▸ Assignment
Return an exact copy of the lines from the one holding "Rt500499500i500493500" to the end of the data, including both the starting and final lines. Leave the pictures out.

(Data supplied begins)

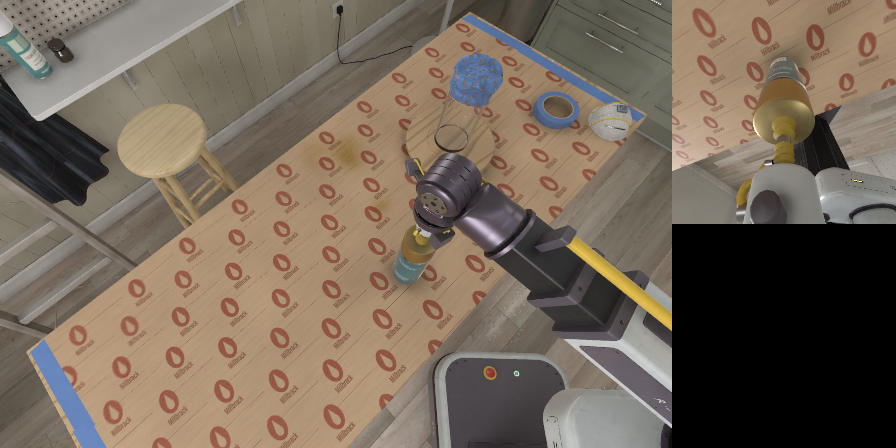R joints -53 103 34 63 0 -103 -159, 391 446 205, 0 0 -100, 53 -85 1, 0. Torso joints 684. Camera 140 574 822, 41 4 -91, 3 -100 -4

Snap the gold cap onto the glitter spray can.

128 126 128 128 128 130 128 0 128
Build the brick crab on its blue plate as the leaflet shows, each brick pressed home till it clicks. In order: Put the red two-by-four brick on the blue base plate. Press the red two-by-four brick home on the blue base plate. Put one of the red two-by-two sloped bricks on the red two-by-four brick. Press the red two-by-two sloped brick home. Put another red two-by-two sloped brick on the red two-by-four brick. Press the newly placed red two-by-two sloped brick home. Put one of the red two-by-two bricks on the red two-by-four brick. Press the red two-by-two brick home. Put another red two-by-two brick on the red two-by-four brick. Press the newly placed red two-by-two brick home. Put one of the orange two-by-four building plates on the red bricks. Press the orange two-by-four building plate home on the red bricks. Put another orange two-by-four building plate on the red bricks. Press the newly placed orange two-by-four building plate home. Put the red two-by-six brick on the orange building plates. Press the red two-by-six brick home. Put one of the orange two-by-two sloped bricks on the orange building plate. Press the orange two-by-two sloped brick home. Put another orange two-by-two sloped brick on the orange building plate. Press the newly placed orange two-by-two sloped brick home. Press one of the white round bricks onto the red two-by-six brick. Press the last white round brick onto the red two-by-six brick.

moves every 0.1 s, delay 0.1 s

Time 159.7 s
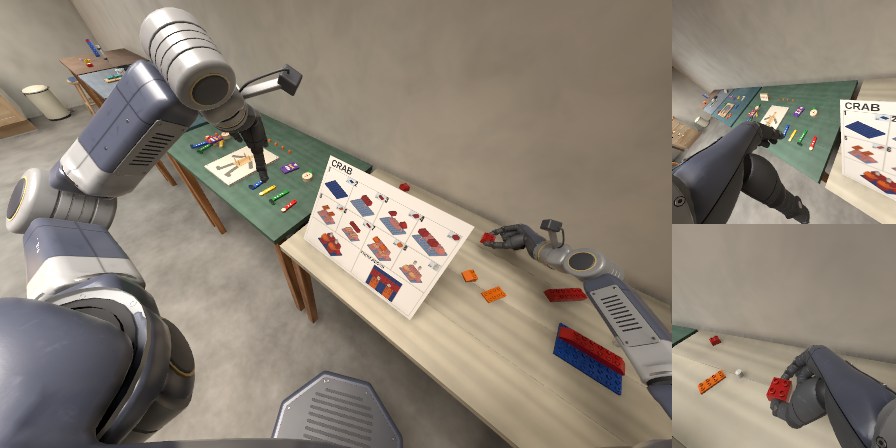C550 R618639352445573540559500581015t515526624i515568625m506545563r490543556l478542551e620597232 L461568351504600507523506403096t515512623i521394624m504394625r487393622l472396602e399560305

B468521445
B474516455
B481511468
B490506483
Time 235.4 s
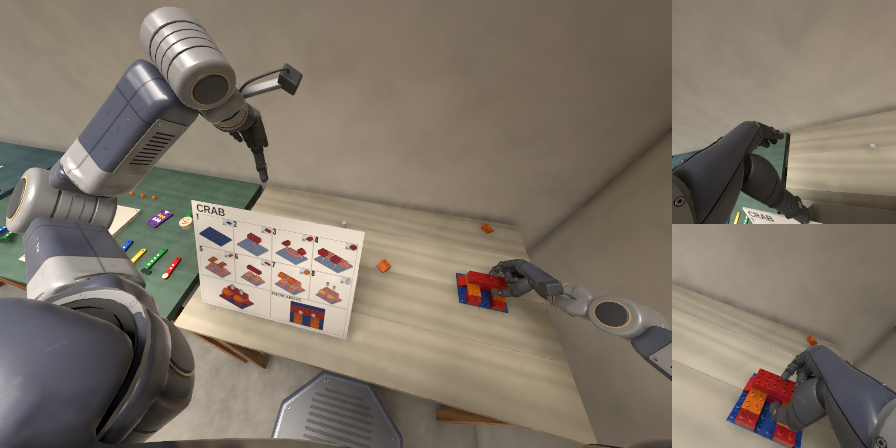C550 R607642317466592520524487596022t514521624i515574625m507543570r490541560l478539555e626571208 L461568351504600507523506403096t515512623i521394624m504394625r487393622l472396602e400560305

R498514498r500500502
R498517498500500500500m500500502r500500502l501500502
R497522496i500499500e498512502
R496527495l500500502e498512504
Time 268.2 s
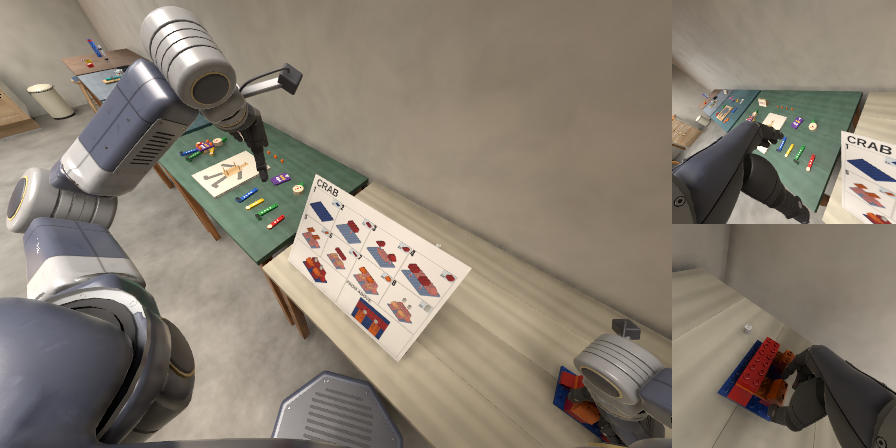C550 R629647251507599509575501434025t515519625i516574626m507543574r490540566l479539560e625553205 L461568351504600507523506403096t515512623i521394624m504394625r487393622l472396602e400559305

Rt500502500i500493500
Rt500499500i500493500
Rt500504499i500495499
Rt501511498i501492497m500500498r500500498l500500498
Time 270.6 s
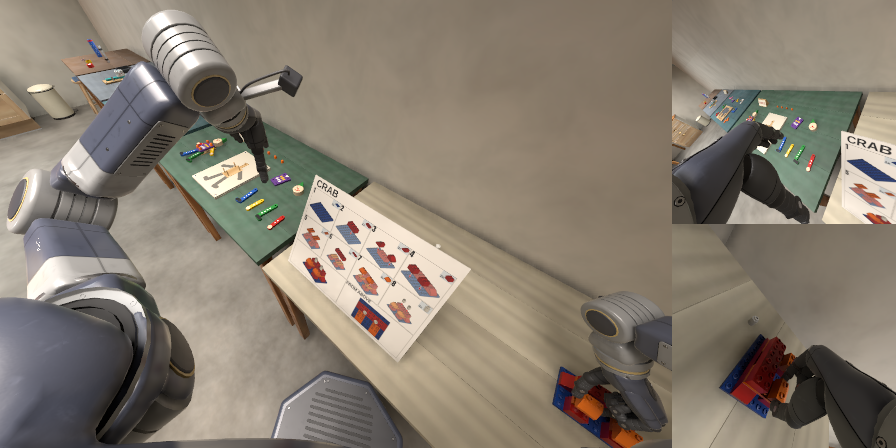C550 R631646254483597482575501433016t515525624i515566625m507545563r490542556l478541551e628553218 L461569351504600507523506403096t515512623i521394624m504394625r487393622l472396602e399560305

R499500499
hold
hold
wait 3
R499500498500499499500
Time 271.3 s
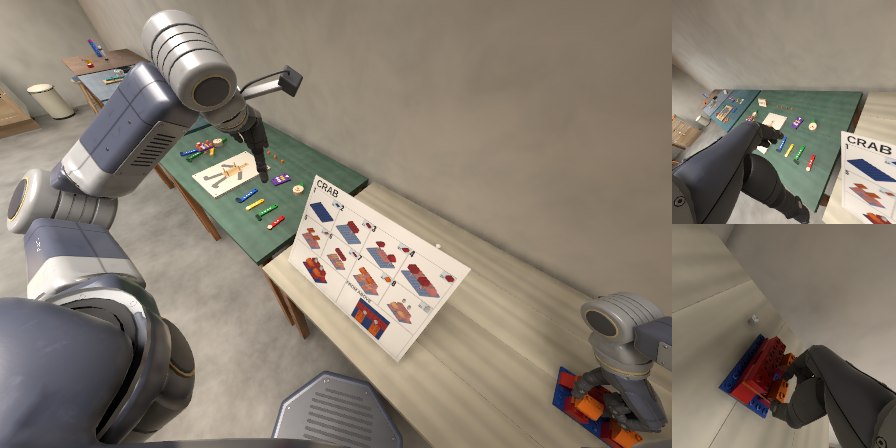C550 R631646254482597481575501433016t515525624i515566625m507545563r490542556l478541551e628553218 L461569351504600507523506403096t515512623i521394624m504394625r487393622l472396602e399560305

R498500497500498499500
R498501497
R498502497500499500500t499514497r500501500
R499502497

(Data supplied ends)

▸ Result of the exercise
Rt500499500i500493500
Rt500504499i500495499
Rt501511498i501492497m500500498r500500498l500500498
Time 270.6 s
C550 R631646254483597482575501433016t515525624i515566625m507545563r490542556l478541551e628553218 L461569351504600507523506403096t515512623i521394624m504394625r487393622l472396602e399560305

R499500499
hold
hold
wait 3
R499500498500499499500
Time 271.3 s
C550 R631646254482597481575501433016t515525624i515566625m507545563r490542556l478541551e628553218 L461569351504600507523506403096t515512623i521394624m504394625r487393622l472396602e399560305

R498500497500498499500
R498501497
R498502497500499500500t499514497r500501500
R499502497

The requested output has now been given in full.